Archive

Quotes

Wood burns because it has the proper stuff in it, and a man becomes famous because he has the proper stuff in him.

—Johann Wolfgang von Goethe, c. 1790

Worldly fame is but a breath of wind that blows now this way, now that, and changes names as it changes in direction.

—Dante Alighieri, c. 1315

I am sick and tired of publicity. I want no more of it. It puts me in a bad light. I just want to be forgotten.

—Al Capone, 1929

He who treats another human being as divine thereby assigns to himself the relative status of a child or an animal.

—E. R. Dodds, 1951

Famous, adj. Conspicuously miserable.

—Ambrose Bierce, 1906

I won’t be happy till I’m as famous as God.

—Madonna, c. 1985

Happy is the man who hath never known what it is to taste of fame—to have it is a purgatory, to want it is a hell!
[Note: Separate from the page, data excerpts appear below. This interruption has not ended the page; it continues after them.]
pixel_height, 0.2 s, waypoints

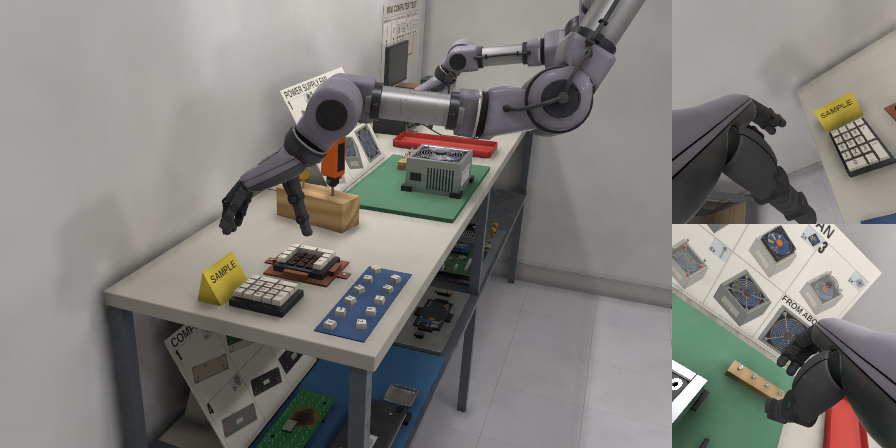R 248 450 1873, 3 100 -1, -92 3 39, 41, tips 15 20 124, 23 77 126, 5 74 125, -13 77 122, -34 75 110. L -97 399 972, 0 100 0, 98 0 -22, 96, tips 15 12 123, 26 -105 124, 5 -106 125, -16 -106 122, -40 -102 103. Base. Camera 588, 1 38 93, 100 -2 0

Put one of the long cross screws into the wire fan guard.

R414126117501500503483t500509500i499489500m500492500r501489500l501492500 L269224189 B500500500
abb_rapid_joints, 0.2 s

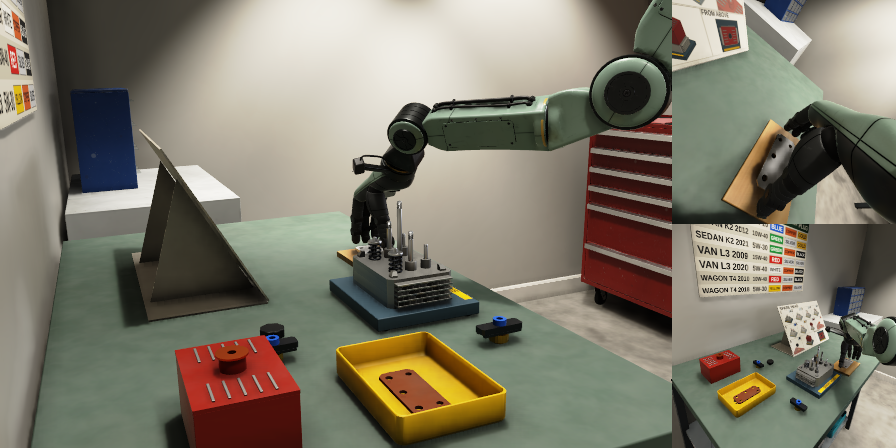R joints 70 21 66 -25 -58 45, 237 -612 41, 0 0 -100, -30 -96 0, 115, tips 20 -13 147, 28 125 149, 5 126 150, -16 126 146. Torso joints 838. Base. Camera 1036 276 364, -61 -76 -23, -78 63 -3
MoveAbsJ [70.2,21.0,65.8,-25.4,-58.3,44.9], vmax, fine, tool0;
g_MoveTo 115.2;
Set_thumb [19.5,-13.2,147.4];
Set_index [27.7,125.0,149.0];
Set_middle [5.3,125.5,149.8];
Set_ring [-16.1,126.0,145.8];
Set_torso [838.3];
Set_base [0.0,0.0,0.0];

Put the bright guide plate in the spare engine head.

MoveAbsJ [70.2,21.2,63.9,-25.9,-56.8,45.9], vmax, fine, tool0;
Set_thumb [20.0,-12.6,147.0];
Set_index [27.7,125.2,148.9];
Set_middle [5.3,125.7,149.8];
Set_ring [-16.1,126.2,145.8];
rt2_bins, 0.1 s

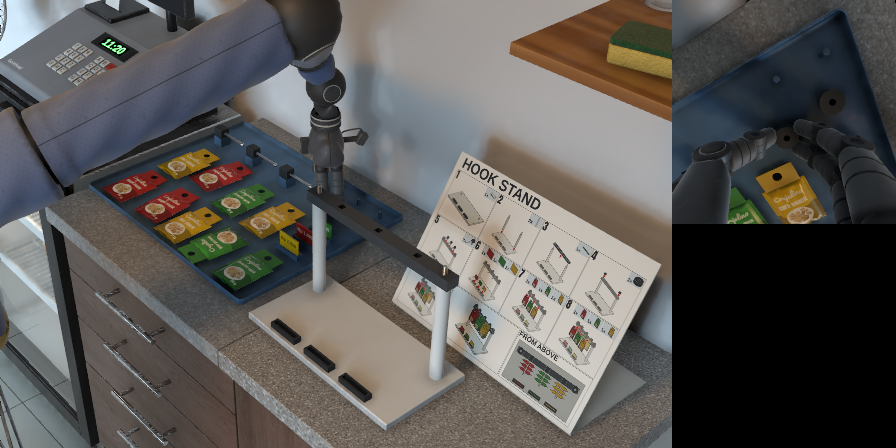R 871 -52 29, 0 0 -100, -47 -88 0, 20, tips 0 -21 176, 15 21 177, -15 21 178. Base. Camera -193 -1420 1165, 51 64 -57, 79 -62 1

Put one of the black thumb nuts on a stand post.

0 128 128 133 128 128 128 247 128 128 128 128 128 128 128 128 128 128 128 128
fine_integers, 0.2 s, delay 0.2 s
—Edward Bulwer-Lytton, 1843

Fame is but the empty noise of madmen.

—Epictetus, c. 100

What is popularly called fame is nothing but an empty name and a legacy from paganism.

—Erasmus, 1515

Now there is fame! Of all—hunger, misery, the incomprehension by the public—fame is by far the worst. It is the castigation by God of the artist. It is sad. It is true.

—Pablo Picasso, c. 1961

When I do a show, the whole show revolves around me, and if I don’t show up, they can just forget it.

—Ethel Merman, c. 1955

I would much rather have men ask why I have no statue than why I have one.

—Cato the Elder, c. 184 BC

How sweet it is to have people point and say, “There he is.”